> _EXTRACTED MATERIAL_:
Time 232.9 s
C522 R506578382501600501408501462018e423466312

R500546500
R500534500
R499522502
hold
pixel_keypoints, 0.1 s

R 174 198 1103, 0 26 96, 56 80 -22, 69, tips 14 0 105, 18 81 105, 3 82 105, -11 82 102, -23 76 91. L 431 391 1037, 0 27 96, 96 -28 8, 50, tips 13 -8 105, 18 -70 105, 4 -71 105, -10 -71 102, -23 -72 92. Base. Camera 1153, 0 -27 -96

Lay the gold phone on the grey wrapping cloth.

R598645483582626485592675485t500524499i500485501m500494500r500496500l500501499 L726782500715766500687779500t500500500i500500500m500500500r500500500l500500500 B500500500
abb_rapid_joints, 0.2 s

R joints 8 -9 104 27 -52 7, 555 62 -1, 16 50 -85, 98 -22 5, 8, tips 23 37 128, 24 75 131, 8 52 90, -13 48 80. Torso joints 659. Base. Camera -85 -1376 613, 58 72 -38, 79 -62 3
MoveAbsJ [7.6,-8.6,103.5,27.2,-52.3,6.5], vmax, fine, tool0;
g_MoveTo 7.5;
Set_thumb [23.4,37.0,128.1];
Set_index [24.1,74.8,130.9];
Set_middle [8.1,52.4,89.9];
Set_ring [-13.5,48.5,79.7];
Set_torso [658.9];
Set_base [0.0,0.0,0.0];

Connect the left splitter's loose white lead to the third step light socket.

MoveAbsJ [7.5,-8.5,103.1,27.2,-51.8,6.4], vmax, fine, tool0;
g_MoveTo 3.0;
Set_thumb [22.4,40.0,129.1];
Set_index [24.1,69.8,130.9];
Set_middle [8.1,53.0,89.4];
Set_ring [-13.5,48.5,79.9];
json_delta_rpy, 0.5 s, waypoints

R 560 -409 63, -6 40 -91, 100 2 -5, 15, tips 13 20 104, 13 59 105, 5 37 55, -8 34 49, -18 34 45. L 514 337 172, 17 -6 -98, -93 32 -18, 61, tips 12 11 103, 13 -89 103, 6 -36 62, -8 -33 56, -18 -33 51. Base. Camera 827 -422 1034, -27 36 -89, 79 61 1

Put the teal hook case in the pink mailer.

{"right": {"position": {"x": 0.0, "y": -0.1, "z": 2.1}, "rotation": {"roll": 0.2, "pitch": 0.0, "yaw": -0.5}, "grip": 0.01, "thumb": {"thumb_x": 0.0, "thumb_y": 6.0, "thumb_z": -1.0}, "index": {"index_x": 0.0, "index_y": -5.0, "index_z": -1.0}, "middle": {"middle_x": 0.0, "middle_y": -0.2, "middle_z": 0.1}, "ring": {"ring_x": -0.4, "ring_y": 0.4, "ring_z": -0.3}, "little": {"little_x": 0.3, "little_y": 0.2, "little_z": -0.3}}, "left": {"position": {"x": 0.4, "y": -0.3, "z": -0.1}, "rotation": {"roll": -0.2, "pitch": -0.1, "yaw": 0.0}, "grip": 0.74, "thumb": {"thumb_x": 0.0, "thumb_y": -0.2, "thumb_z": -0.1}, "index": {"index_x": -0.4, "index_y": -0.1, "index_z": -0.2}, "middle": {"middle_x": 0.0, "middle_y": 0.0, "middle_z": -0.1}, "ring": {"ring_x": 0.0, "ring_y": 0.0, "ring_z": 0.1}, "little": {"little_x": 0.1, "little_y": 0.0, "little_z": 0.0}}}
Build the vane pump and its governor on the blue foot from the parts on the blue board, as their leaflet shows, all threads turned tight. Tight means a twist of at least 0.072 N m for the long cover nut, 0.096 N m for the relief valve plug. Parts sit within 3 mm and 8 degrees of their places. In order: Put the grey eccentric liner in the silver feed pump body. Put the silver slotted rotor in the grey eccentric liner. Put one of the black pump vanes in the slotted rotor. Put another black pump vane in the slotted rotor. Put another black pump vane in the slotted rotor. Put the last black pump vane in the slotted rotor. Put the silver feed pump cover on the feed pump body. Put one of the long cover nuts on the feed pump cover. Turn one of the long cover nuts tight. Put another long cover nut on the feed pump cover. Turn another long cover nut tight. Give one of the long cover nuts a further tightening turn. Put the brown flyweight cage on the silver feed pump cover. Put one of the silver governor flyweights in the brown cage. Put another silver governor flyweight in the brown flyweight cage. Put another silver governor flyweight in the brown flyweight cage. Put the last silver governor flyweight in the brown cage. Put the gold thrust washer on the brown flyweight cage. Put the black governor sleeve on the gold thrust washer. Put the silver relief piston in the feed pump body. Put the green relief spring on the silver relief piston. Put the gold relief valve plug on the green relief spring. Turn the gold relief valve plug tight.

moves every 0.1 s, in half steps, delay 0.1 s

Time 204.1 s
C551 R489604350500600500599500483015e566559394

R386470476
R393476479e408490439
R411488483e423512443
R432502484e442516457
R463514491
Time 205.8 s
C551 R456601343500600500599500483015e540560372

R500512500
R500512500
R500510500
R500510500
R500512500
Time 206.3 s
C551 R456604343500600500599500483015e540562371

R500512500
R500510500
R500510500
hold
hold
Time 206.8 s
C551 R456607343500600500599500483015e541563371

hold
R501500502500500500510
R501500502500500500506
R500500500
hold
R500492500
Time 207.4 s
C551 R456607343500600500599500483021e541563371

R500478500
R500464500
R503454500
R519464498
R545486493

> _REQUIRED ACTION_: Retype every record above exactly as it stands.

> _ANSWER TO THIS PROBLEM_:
Time 232.9 s
C522 R506578382501600501408501462018e423466312

R500546500
R500534500
R499522502
hold
pixel_keypoints, 0.1 s

R 174 198 1103, 0 26 96, 56 80 -22, 69, tips 14 0 105, 18 81 105, 3 82 105, -11 82 102, -23 76 91. L 431 391 1037, 0 27 96, 96 -28 8, 50, tips 13 -8 105, 18 -70 105, 4 -71 105, -10 -71 102, -23 -72 92. Base. Camera 1153, 0 -27 -96

Lay the gold phone on the grey wrapping cloth.

R598645483582626485592675485t500524499i500485501m500494500r500496500l500501499 L726782500715766500687779500t500500500i500500500m500500500r500500500l500500500 B500500500
abb_rapid_joints, 0.2 s

R joints 8 -9 104 27 -52 7, 555 62 -1, 16 50 -85, 98 -22 5, 8, tips 23 37 128, 24 75 131, 8 52 90, -13 48 80. Torso joints 659. Base. Camera -85 -1376 613, 58 72 -38, 79 -62 3
MoveAbsJ [7.6,-8.6,103.5,27.2,-52.3,6.5], vmax, fine, tool0;
g_MoveTo 7.5;
Set_thumb [23.4,37.0,128.1];
Set_index [24.1,74.8,130.9];
Set_middle [8.1,52.4,89.9];
Set_ring [-13.5,48.5,79.7];
Set_torso [658.9];
Set_base [0.0,0.0,0.0];

Connect the left splitter's loose white lead to the third step light socket.

MoveAbsJ [7.5,-8.5,103.1,27.2,-51.8,6.4], vmax, fine, tool0;
g_MoveTo 3.0;
Set_thumb [22.4,40.0,129.1];
Set_index [24.1,69.8,130.9];
Set_middle [8.1,53.0,89.4];
Set_ring [-13.5,48.5,79.9];
json_delta_rpy, 0.5 s, waypoints

R 560 -409 63, -6 40 -91, 100 2 -5, 15, tips 13 20 104, 13 59 105, 5 37 55, -8 34 49, -18 34 45. L 514 337 172, 17 -6 -98, -93 32 -18, 61, tips 12 11 103, 13 -89 103, 6 -36 62, -8 -33 56, -18 -33 51. Base. Camera 827 -422 1034, -27 36 -89, 79 61 1

Put the teal hook case in the pink mailer.

{"right": {"position": {"x": 0.0, "y": -0.1, "z": 2.1}, "rotation": {"roll": 0.2, "pitch": 0.0, "yaw": -0.5}, "grip": 0.01, "thumb": {"thumb_x": 0.0, "thumb_y": 6.0, "thumb_z": -1.0}, "index": {"index_x": 0.0, "index_y": -5.0, "index_z": -1.0}, "middle": {"middle_x": 0.0, "middle_y": -0.2, "middle_z": 0.1}, "ring": {"ring_x": -0.4, "ring_y": 0.4, "ring_z": -0.3}, "little": {"little_x": 0.3, "little_y": 0.2, "little_z": -0.3}}, "left": {"position": {"x": 0.4, "y": -0.3, "z": -0.1}, "rotation": {"roll": -0.2, "pitch": -0.1, "yaw": 0.0}, "grip": 0.74, "thumb": {"thumb_x": 0.0, "thumb_y": -0.2, "thumb_z": -0.1}, "index": {"index_x": -0.4, "index_y": -0.1, "index_z": -0.2}, "middle": {"middle_x": 0.0, "middle_y": 0.0, "middle_z": -0.1}, "ring": {"ring_x": 0.0, "ring_y": 0.0, "ring_z": 0.1}, "little": {"little_x": 0.1, "little_y": 0.0, "little_z": 0.0}}}
Build the vane pump and its governor on the blue foot from the parts on the blue board, as their leaflet shows, all threads turned tight. Tight means a twist of at least 0.072 N m for the long cover nut, 0.096 N m for the relief valve plug. Parts sit within 3 mm and 8 degrees of their places. In order: Put the grey eccentric liner in the silver feed pump body. Put the silver slotted rotor in the grey eccentric liner. Put one of the black pump vanes in the slotted rotor. Put another black pump vane in the slotted rotor. Put another black pump vane in the slotted rotor. Put the last black pump vane in the slotted rotor. Put the silver feed pump cover on the feed pump body. Put one of the long cover nuts on the feed pump cover. Turn one of the long cover nuts tight. Put another long cover nut on the feed pump cover. Turn another long cover nut tight. Give one of the long cover nuts a further tightening turn. Put the brown flyweight cage on the silver feed pump cover. Put one of the silver governor flyweights in the brown cage. Put another silver governor flyweight in the brown flyweight cage. Put another silver governor flyweight in the brown flyweight cage. Put the last silver governor flyweight in the brown cage. Put the gold thrust washer on the brown flyweight cage. Put the black governor sleeve on the gold thrust washer. Put the silver relief piston in the feed pump body. Put the green relief spring on the silver relief piston. Put the gold relief valve plug on the green relief spring. Turn the gold relief valve plug tight.

moves every 0.1 s, in half steps, delay 0.1 s

Time 204.1 s
C551 R489604350500600500599500483015e566559394

R386470476
R393476479e408490439
R411488483e423512443
R432502484e442516457
R463514491
Time 205.8 s
C551 R456601343500600500599500483015e540560372

R500512500
R500512500
R500510500
R500510500
R500512500
Time 206.3 s
C551 R456604343500600500599500483015e540562371

R500512500
R500510500
R500510500
hold
hold
Time 206.8 s
C551 R456607343500600500599500483015e541563371

hold
R501500502500500500510
R501500502500500500506
R500500500
hold
R500492500
Time 207.4 s
C551 R456607343500600500599500483021e541563371

R500478500
R500464500
R503454500
R519464498
R545486493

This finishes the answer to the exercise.